Im Längenauswachsassay wurde die Neuritenlänge als die Distanz zwischen der Explantatfront und dem Wachstumskolben des Axons bestimmt. Statistische Unterschiede zwischen den einzelnen Membranstreifen wurden mit Hilfe des Mann-Whitney U-Test ermittelt.
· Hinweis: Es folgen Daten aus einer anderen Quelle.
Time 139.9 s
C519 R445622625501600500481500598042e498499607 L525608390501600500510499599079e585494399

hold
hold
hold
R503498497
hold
Um maturations-abhängige Unterschiede in der Expression von basischem Myelinprotein (MBP) und Myelin-assoziiertem Glycoprotein (MAG, beide von Boehringer Mannheim, Germany) zu erfassen, wurden Wistar Ratten unterschiedlicher postnataler Zeitstadien verwendet (P0, P10, P15, P30, P60). Die Tiere wurden tief anästhesiert (siehe unter 3.1) und transkardial mit 10-50 ml PBS langsam perfundiert, gefolgt von 80-200 ml PFA (4 %, mit 15 % Pikrinsäure). Perfundierte Hirne wurden aus der Kalotte freipräpariert und über Nacht bei +4°C im gleichen Fixativ nachfixiert. Horizontale Schnitte von 80 µm Dicke wurden mit einem Vibratom (Series 1000, Technical Products Int., Inc.) geschnitten und in 0,1 M PBS aufgesammelt. Die Schnitte wurden mit 0,6 % H₂O₂ für 30 min inkubiert zur Inhibition der endogenen Peroxidase. Konsecutive Schnitte wurden alternativ mit Anti-MBP (1:500 verdünnt in 0,1 M PBS mit 1 % NHS, 0,1 % NaN₃ und 0,1 % Triton) und Anti-MAG (1:10 verdünnt im selben Puffer) für 48 hr bei +4°C inkubiert. Nach fünfmaligen Waschen mit 0,1 M PBS à 15 min folgte die Inkubation mit dem biotinylierten Anti-Maus IgG (Vector Laboratories, 1:250 verdünnt in 0,1 M PBS) für 2 hr bei Raumtemperatur. Nach fünfmaligen Waschen mit 0,1 M PBS à 15 min folgte die Inkubation mit dem Avidiv-Biotin Peroxidasekomplex im Dunkeln für 2 hr bei Raumtemperatur (Vectastain ABC Elite-Kit, 1:500 verdünnt in 0,1 M PBS). Die Immunreaktivität wurde mit dem Chromogen Diaminobenzidin (DAB) visualisiert (0,07 % DAB mit 0,001 % H₂O₂ in 0,1 M PBS für 10 min). Anschließend wurden die Schnitte auf gelantinebeschichteten Objektträgern gezogen, dehydriert in Ethanol und mit Entellan (Merk) eingedeckelt.

Die Untersuchungen von in vivo, d.h. noch laufenden Experimenten wurde mit Hilfe des inversen Mikroskops Olympus IX 70, alle anderen Untersuchungen mit dem Zeiss Axioplan durchgeführt. Die Dokumentation erfolgte mittels der Sensicam (PCO, 12 bit cooled imaging) bzw. mit der Fotokamera MC100. Folgende Filtersätze wurden verwendet: U-MNIBA narrow-band für FITC Fluoreszenz, U-MWIG für TRITC Fluoreszenz. Digitale Bilder oder eingescannte Fotoabzüge wurden in CorelDraw zusammengefasst und beschriftet. Eine digitale Bildbearbeitung im Sinne von Verstärkung von Kontrast und/oder Intensität fand nicht statt.